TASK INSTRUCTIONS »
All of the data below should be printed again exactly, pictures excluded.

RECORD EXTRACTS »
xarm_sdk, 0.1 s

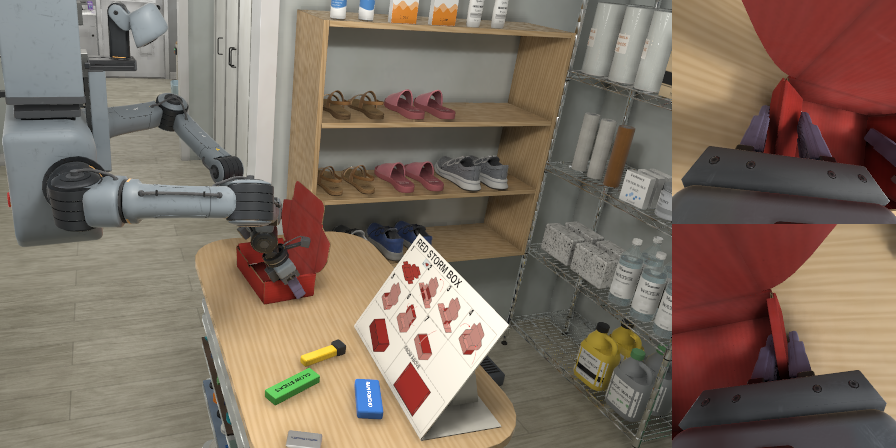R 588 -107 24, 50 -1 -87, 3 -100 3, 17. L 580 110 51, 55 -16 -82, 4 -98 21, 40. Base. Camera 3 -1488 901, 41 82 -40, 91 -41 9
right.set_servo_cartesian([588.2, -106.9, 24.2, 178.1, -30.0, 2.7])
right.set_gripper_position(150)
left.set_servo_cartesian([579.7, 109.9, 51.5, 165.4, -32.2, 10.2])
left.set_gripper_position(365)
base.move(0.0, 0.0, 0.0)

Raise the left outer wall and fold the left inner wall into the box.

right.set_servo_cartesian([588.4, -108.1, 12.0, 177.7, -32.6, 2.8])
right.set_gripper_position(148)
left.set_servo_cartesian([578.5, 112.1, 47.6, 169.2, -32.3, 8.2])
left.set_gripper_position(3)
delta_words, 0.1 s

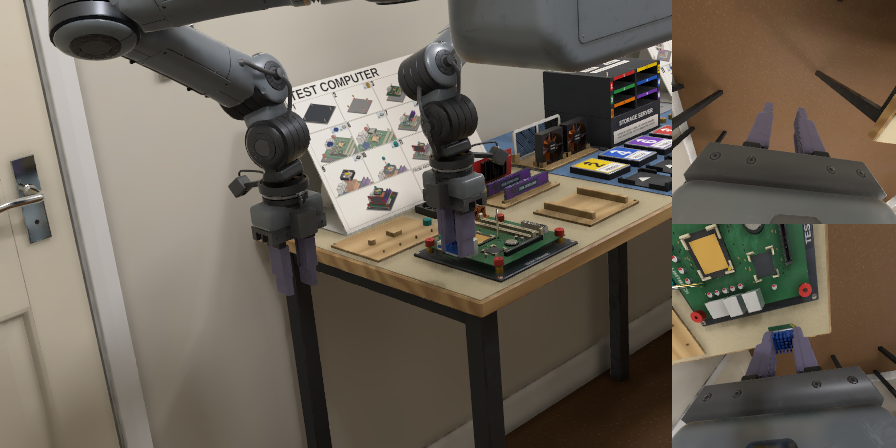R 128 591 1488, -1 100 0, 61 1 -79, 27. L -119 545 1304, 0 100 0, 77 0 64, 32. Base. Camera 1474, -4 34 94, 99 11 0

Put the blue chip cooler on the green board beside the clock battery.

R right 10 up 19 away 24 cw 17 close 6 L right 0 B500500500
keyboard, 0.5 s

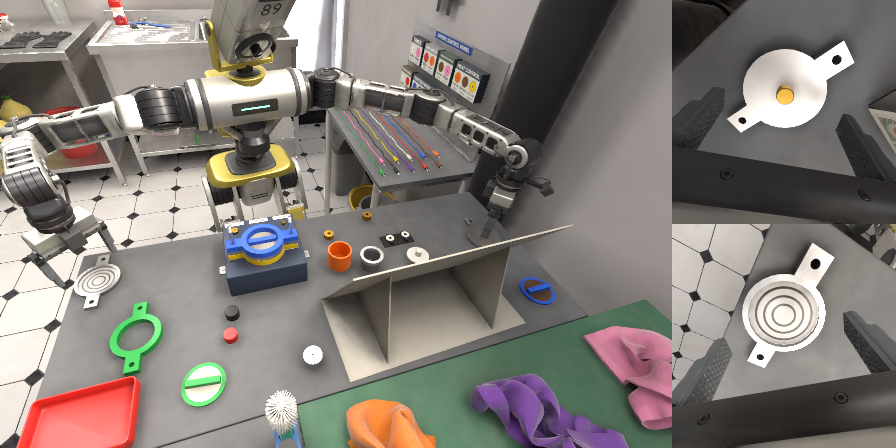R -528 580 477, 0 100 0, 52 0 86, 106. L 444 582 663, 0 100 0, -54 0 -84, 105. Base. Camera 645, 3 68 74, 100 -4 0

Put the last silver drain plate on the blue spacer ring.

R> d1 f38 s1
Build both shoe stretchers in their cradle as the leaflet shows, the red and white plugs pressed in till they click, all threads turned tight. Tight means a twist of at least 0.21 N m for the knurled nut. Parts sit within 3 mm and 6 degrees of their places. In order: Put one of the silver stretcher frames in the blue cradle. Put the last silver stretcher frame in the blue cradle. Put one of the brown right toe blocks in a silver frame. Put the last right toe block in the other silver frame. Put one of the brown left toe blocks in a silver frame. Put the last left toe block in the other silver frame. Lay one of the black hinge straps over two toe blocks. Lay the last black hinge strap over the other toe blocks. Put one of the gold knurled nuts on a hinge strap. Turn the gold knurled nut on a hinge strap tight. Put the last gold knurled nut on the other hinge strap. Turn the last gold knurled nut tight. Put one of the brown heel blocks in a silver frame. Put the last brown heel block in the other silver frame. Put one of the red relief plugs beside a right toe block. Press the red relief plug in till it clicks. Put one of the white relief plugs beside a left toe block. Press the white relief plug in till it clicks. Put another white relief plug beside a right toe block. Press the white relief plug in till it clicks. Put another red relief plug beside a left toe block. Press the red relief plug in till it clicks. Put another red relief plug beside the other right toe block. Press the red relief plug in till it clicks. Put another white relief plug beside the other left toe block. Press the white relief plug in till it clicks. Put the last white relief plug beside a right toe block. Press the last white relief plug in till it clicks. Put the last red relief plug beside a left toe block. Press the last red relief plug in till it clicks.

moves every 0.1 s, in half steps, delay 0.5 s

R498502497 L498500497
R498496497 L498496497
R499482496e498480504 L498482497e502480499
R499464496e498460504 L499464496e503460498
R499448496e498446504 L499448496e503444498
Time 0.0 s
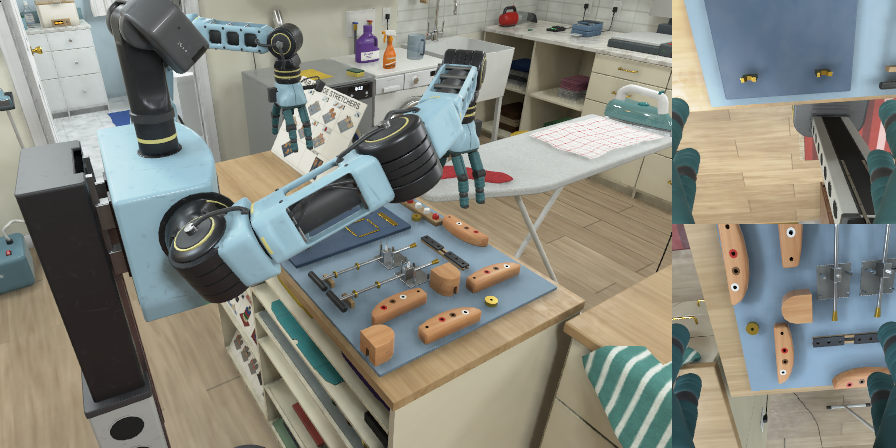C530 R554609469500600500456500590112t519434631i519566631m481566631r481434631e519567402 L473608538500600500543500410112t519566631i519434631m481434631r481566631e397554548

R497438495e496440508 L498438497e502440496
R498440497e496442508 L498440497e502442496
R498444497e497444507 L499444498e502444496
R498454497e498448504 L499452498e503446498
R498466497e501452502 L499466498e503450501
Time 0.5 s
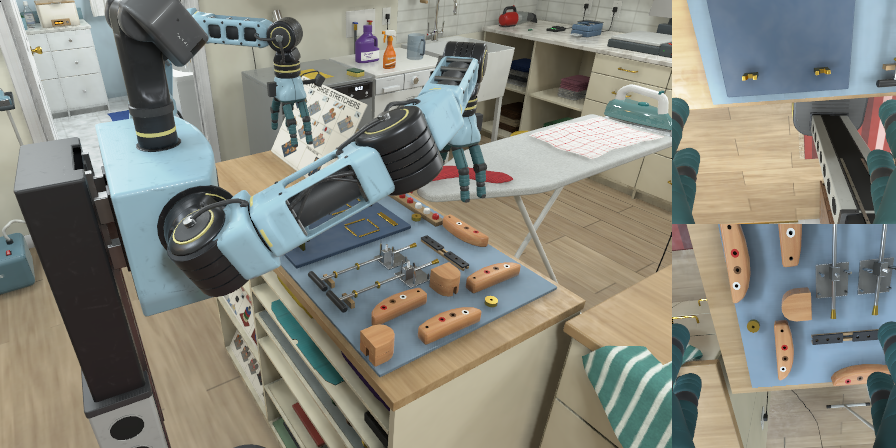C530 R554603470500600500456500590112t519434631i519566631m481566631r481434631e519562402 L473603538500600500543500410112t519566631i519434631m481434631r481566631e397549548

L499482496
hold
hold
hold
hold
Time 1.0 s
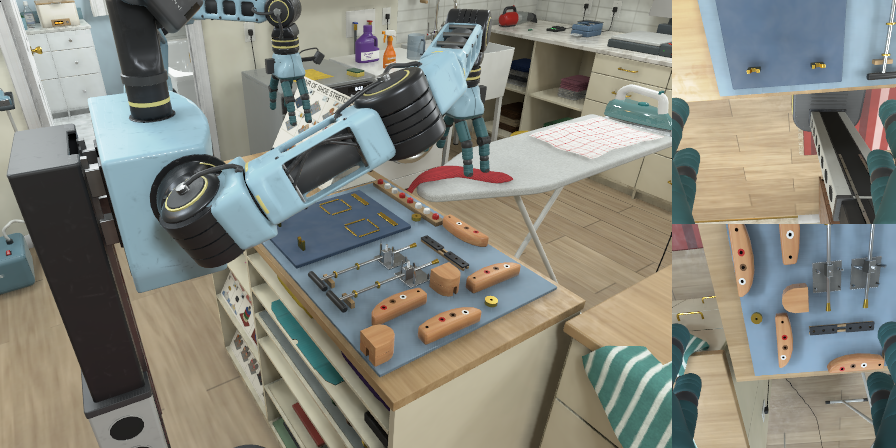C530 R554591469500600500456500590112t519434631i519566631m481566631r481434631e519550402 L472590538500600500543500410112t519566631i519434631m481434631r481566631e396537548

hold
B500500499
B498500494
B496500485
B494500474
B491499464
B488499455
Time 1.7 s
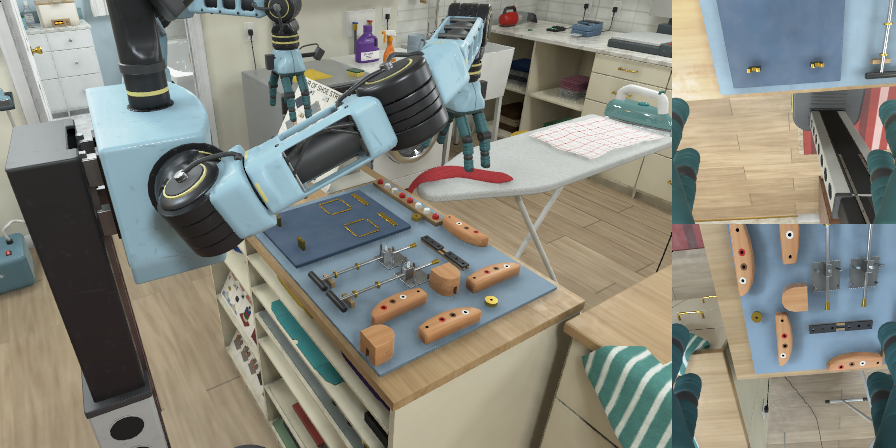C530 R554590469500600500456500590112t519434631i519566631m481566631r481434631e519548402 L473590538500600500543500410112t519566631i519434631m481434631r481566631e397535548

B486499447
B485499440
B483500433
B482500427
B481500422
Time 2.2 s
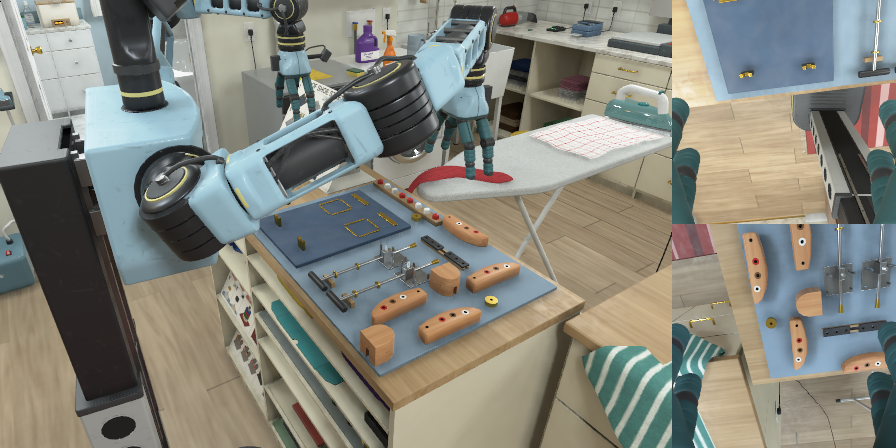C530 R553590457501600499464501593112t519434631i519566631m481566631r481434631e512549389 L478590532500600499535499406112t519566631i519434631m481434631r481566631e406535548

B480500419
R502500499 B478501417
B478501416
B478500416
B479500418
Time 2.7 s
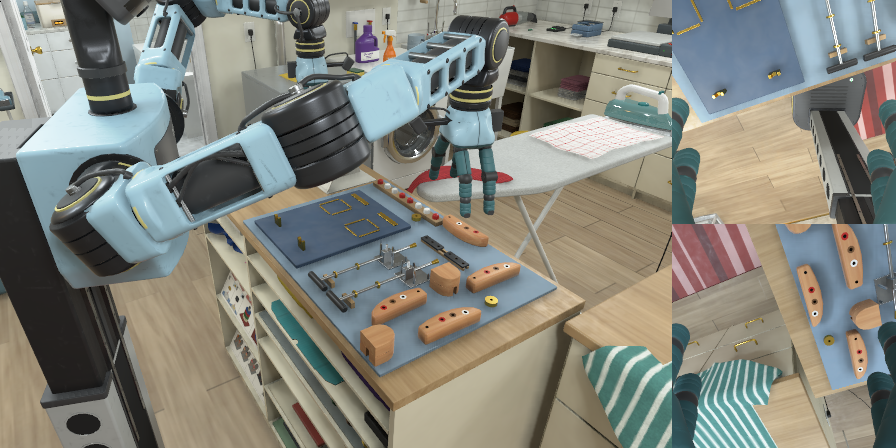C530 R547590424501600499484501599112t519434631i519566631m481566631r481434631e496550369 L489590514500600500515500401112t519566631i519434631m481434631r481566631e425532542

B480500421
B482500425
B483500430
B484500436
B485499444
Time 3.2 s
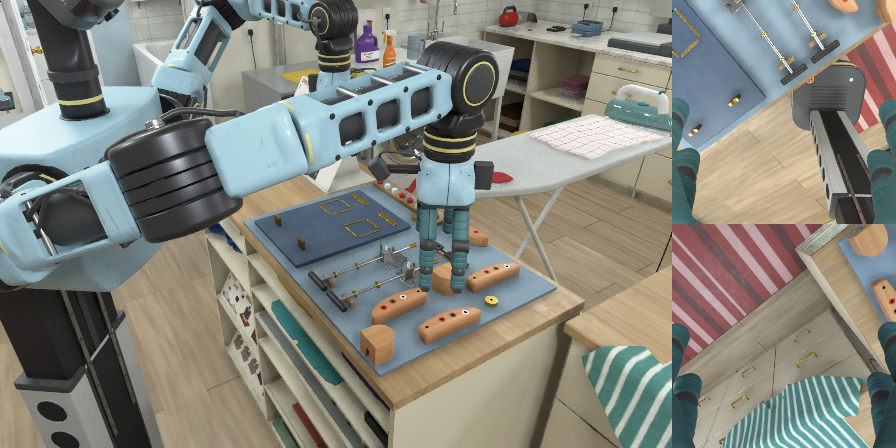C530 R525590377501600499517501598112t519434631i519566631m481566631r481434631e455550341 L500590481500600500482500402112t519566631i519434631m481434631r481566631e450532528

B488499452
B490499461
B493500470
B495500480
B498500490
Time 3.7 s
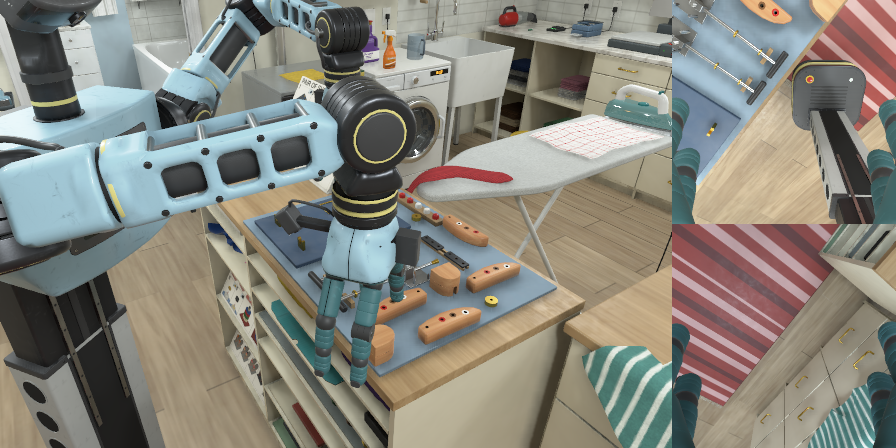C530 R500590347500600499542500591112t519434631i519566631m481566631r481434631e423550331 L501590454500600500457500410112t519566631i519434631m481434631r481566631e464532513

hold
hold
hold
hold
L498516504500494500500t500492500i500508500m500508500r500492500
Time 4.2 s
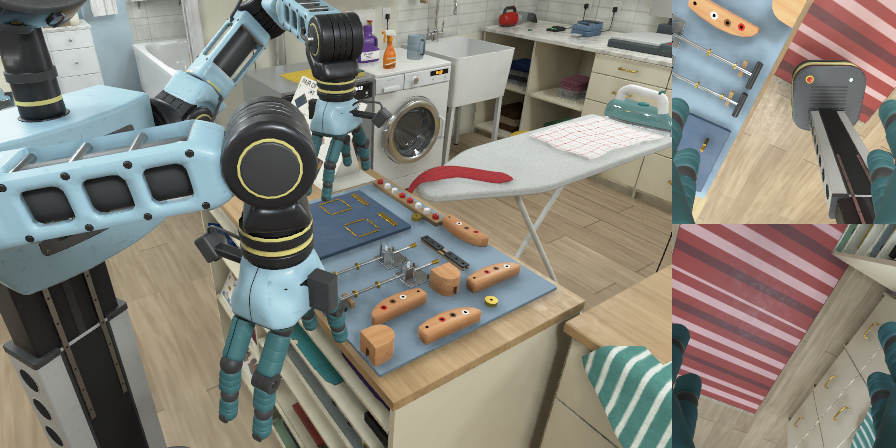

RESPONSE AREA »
xarm_sdk, 0.1 s

R 588 -107 24, 50 -1 -87, 3 -100 3, 17. L 580 110 51, 55 -16 -82, 4 -98 21, 40. Base. Camera 3 -1488 901, 41 82 -40, 91 -41 9
right.set_servo_cartesian([588.2, -106.9, 24.2, 178.1, -30.0, 2.7])
right.set_gripper_position(150)
left.set_servo_cartesian([579.7, 109.9, 51.5, 165.4, -32.2, 10.2])
left.set_gripper_position(365)
base.move(0.0, 0.0, 0.0)

Raise the left outer wall and fold the left inner wall into the box.

right.set_servo_cartesian([588.4, -108.1, 12.0, 177.7, -32.6, 2.8])
right.set_gripper_position(148)
left.set_servo_cartesian([578.5, 112.1, 47.6, 169.2, -32.3, 8.2])
left.set_gripper_position(3)
delta_words, 0.1 s

R 128 591 1488, -1 100 0, 61 1 -79, 27. L -119 545 1304, 0 100 0, 77 0 64, 32. Base. Camera 1474, -4 34 94, 99 11 0

Put the blue chip cooler on the green board beside the clock battery.

R right 10 up 19 away 24 cw 17 close 6 L right 0 B500500500
keyboard, 0.5 s

R -528 580 477, 0 100 0, 52 0 86, 106. L 444 582 663, 0 100 0, -54 0 -84, 105. Base. Camera 645, 3 68 74, 100 -4 0

Put the last silver drain plate on the blue spacer ring.

R> d1 f38 s1
Build both shoe stretchers in their cradle as the leaflet shows, the red and white plugs pressed in till they click, all threads turned tight. Tight means a twist of at least 0.21 N m for the knurled nut. Parts sit within 3 mm and 6 degrees of their places. In order: Put one of the silver stretcher frames in the blue cradle. Put the last silver stretcher frame in the blue cradle. Put one of the brown right toe blocks in a silver frame. Put the last right toe block in the other silver frame. Put one of the brown left toe blocks in a silver frame. Put the last left toe block in the other silver frame. Lay one of the black hinge straps over two toe blocks. Lay the last black hinge strap over the other toe blocks. Put one of the gold knurled nuts on a hinge strap. Turn the gold knurled nut on a hinge strap tight. Put the last gold knurled nut on the other hinge strap. Turn the last gold knurled nut tight. Put one of the brown heel blocks in a silver frame. Put the last brown heel block in the other silver frame. Put one of the red relief plugs beside a right toe block. Press the red relief plug in till it clicks. Put one of the white relief plugs beside a left toe block. Press the white relief plug in till it clicks. Put another white relief plug beside a right toe block. Press the white relief plug in till it clicks. Put another red relief plug beside a left toe block. Press the red relief plug in till it clicks. Put another red relief plug beside the other right toe block. Press the red relief plug in till it clicks. Put another white relief plug beside the other left toe block. Press the white relief plug in till it clicks. Put the last white relief plug beside a right toe block. Press the last white relief plug in till it clicks. Put the last red relief plug beside a left toe block. Press the last red relief plug in till it clicks.

moves every 0.1 s, in half steps, delay 0.5 s

R498502497 L498500497
R498496497 L498496497
R499482496e498480504 L498482497e502480499
R499464496e498460504 L499464496e503460498
R499448496e498446504 L499448496e503444498
Time 0.0 s
C530 R554609469500600500456500590112t519434631i519566631m481566631r481434631e519567402 L473608538500600500543500410112t519566631i519434631m481434631r481566631e397554548

R497438495e496440508 L498438497e502440496
R498440497e496442508 L498440497e502442496
R498444497e497444507 L499444498e502444496
R498454497e498448504 L499452498e503446498
R498466497e501452502 L499466498e503450501
Time 0.5 s
C530 R554603470500600500456500590112t519434631i519566631m481566631r481434631e519562402 L473603538500600500543500410112t519566631i519434631m481434631r481566631e397549548

L499482496
hold
hold
hold
hold
Time 1.0 s
C530 R554591469500600500456500590112t519434631i519566631m481566631r481434631e519550402 L472590538500600500543500410112t519566631i519434631m481434631r481566631e396537548

hold
B500500499
B498500494
B496500485
B494500474
B491499464
B488499455
Time 1.7 s
C530 R554590469500600500456500590112t519434631i519566631m481566631r481434631e519548402 L473590538500600500543500410112t519566631i519434631m481434631r481566631e397535548

B486499447
B485499440
B483500433
B482500427
B481500422
Time 2.2 s
C530 R553590457501600499464501593112t519434631i519566631m481566631r481434631e512549389 L478590532500600499535499406112t519566631i519434631m481434631r481566631e406535548

B480500419
R502500499 B478501417
B478501416
B478500416
B479500418
Time 2.7 s
C530 R547590424501600499484501599112t519434631i519566631m481566631r481434631e496550369 L489590514500600500515500401112t519566631i519434631m481434631r481566631e425532542

B480500421
B482500425
B483500430
B484500436
B485499444
Time 3.2 s
C530 R525590377501600499517501598112t519434631i519566631m481566631r481434631e455550341 L500590481500600500482500402112t519566631i519434631m481434631r481566631e450532528

B488499452
B490499461
B493500470
B495500480
B498500490
Time 3.7 s
C530 R500590347500600499542500591112t519434631i519566631m481566631r481434631e423550331 L501590454500600500457500410112t519566631i519434631m481434631r481566631e464532513

hold
hold
hold
hold
L498516504500494500500t500492500i500508500m500508500r500492500
Time 4.2 s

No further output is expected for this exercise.